3. Security Doesn’t Have to Depend on Violence


“We have to develop new modes of collective security. Unfortunately, as soon as we think about security, we immediately go to the police. I think, this is a critical period because we're starting to recognize that those ideological impulses are what gets us in trouble so much. Just as we’re calling for a re-conceptualization of what security means in the larger society, so that we don't have to depend on violence, it seems crazy that we rely on these systems of violence for our security against violence, since that security continually produces and reproduces the violence. Some days we get caught up in those differences without having ways to navigate them.”

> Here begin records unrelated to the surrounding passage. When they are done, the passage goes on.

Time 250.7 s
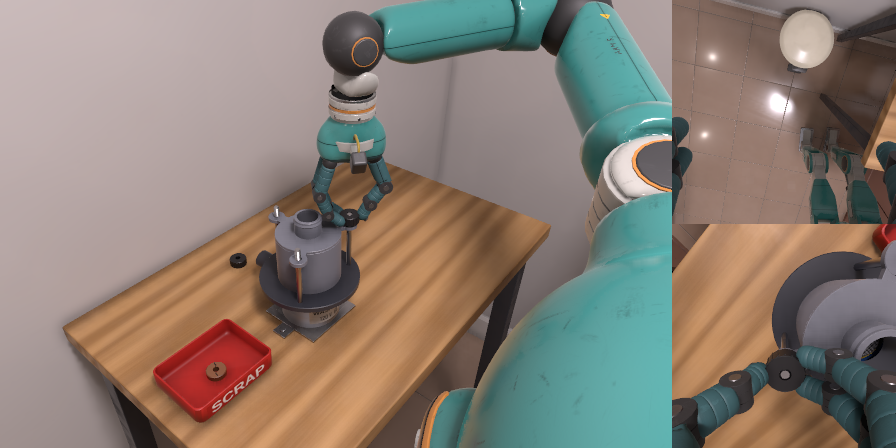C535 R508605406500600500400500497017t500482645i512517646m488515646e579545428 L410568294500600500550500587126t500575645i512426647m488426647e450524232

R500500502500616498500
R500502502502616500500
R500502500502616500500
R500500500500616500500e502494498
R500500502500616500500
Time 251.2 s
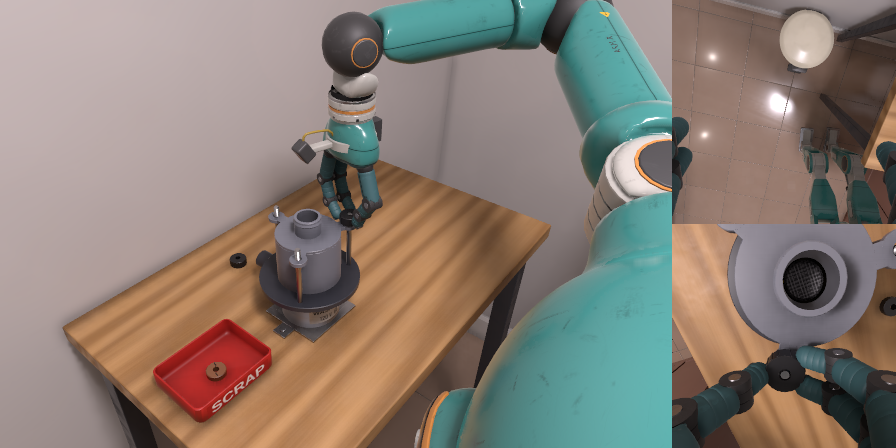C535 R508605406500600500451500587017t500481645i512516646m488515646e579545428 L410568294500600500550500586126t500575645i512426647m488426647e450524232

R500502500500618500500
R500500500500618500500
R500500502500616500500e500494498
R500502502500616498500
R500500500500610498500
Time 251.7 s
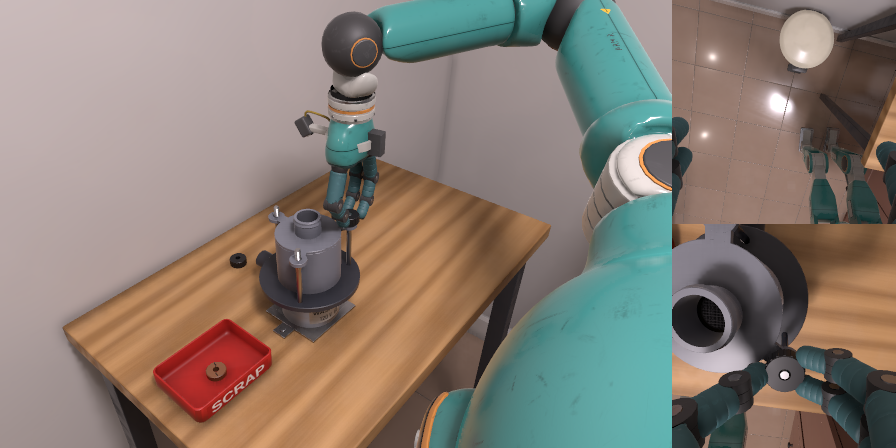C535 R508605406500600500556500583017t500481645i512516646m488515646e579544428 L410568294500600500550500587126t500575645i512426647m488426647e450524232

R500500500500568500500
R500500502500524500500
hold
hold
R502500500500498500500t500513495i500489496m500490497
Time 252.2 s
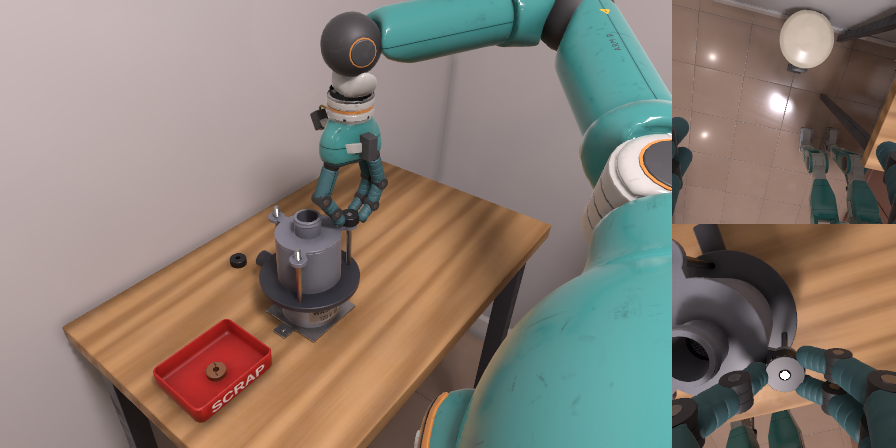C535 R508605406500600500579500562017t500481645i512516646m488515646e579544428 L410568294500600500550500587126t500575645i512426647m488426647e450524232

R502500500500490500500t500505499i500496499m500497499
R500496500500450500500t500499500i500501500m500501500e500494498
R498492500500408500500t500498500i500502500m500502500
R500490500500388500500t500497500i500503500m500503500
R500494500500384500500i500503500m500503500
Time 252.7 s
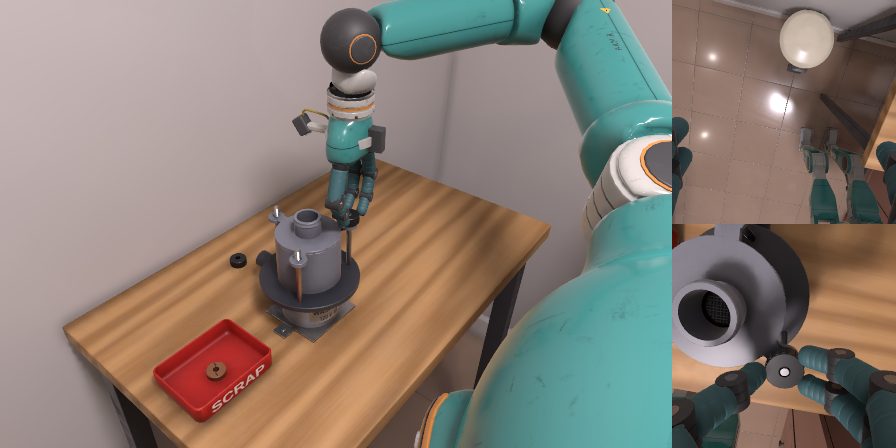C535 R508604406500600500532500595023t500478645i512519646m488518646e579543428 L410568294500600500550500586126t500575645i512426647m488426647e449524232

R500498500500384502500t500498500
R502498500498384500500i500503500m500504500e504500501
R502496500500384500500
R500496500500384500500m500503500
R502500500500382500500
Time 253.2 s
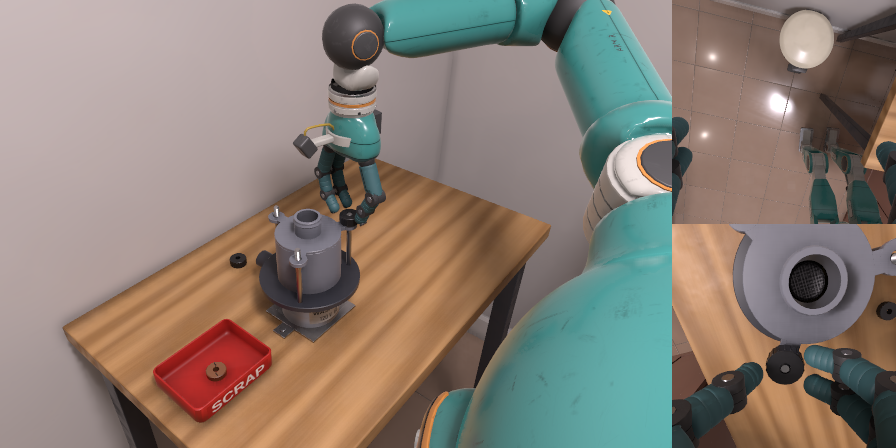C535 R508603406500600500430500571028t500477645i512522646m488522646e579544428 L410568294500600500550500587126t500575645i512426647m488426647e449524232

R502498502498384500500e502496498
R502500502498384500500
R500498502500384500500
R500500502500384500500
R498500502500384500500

4. Fear Doesn’t Have to Stop Us From Acting


“It's OK to have a certain sort of fear because we don't aspire to just totally neglect the problems and those things that might cause pain and fear. Yet I like the point that Audre Lorde made, about fear not having to immobilize us. Fear doesn't have to stop us. We can be afraid, and we can still act.


“What is so astonishing about Black history is that although there has been unspeakable violence, although there have been insurmountable barriers, Black people have persevered, and have not only persevered, yet have learned how to make aesthetics and pleasure in the midst of experiencing that fear. So I think that once we teach young people about the past, we don't focus only on all the violence and pain and suffering, we give attention to the aesthetics that was produced, the art that came out of that. Black people have created art that is the only real contribution this nation has made to the world; that’s known all over the place.”


5. Know Your Purpose, And Progress


“To be a revolutionary is also to learn how to experience collective love, and to learn how to remake relations with your comrades so that they foreshadow what it is that we're attempting to strive for. And that demonstrates that we have to take care of each other, and develop ways of guaranteeing that we can’t take care of each other. Although it doesn't have to come to the point where the person becomes suicidal.


“I think this is just starting to be worked on. Those of us who may have essential contributions, sort of begin to age out. I still feel like I'm a revolutionary, yet I also know what I don't know. And I also know that young people know best how to engage with all of those short-term changes, and who have begun to deal with things like new forms of leadership. What was so fantastic about Black Lives Matter, aside from the fact that we've noticed ways to continue the struggle against police violence behind the individual cases, we know it has something to do with getting rid of the apparatus itself. Nevertheless the new motions of leadership that females can lead, that queer ladies can lead, queer black girls can lead ... And can talk about a leadership that doesn't rely on masculine paradigms. I love Martin Luther King, [Jr.] And Malcolm [X], although we're behind that right now. And it's young people who know best where we're going.”